Aku memilih kursi paling pojok belakang. Beberapa anak lain memasuki kelas hingga akhirnya Emery, guru mata pelajaran creatures itu masuk ke dalam kelas. Ia mengangkat tangannya tinggi, membuat pintu kayu itu menutup dengan suara berdebam.

Emery berdiri membelakangi papan tulis. Ia meletakkan beberapa buku di atas mejanya. Ia menarik pengikat jubahnya, melepaskannya dan meletakkannya di sandaran kursi. Tampaklah gaun satin biru laut yang berkilau membalut tubuhnya. Belum sempat ia memulai pelajaran, seseorang mengetuk pintu kelas, membuat kami semua menoleh. Emery mengayunkan tangannya dan pintu kelas pun mengayun membuka.

Elea berdiri di depan pintu. Ia mengucapkan beberapa kalimat pada Emery, kemudian menggeser tubuhnya dan tampaklah seorang gadis peri yang tersenyum pada Emery. Elea bersama seorang gadis peri. Eh? Bukannya dia itu gadis peri yang kemarin? Apa yang dilakukannya di sini?
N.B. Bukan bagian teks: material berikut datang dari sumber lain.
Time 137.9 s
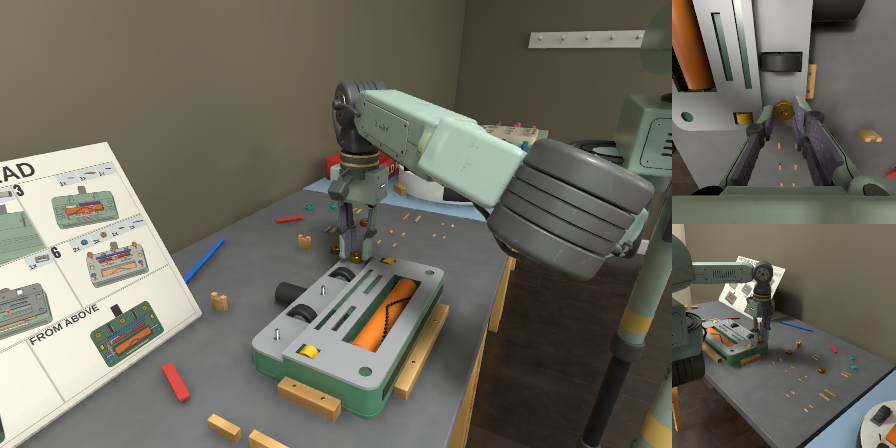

Siapa sih dia?

"Maaf, apa di sini kosong?", sebuah suara membuyarkan lamunanku. Gadis peri itu kini berada di hadapanku. Ia menunjuk kursi kosong tepat di sebelahku. Aku hanya menganggukkan kepala. Aku bahkan tidak tersenyum.

"Makasih.", jawabnya riang sambil tersenyum, lantas duduk tepat di kursi di sebelahku. Ya Tuhan, apalagi ini?! Belum cukupkah cobaanku berada di sekolah aneh ini?! Sekarang malah aku duduk berdekatan dengan peri. Makhluk ceria dan sok manis yang menyebalkan.

Aku menopang daguku. Memasang wajah seolah aku memperhatikan Emery yang mengayunkan tangannya di depan papan tulis, memunculkan huruf-huruf besar. Werewolf, materi manusia serigala. Aku mendengus dalam hati, sambil melirik gadis peri tadi melalui sudut mataku. Ia menatap Emery dengan serius, memperhatikan setiap kata-kata Emery dengan seksama. Kenapa dia begitu antusias? Siapa dia sebenarnya?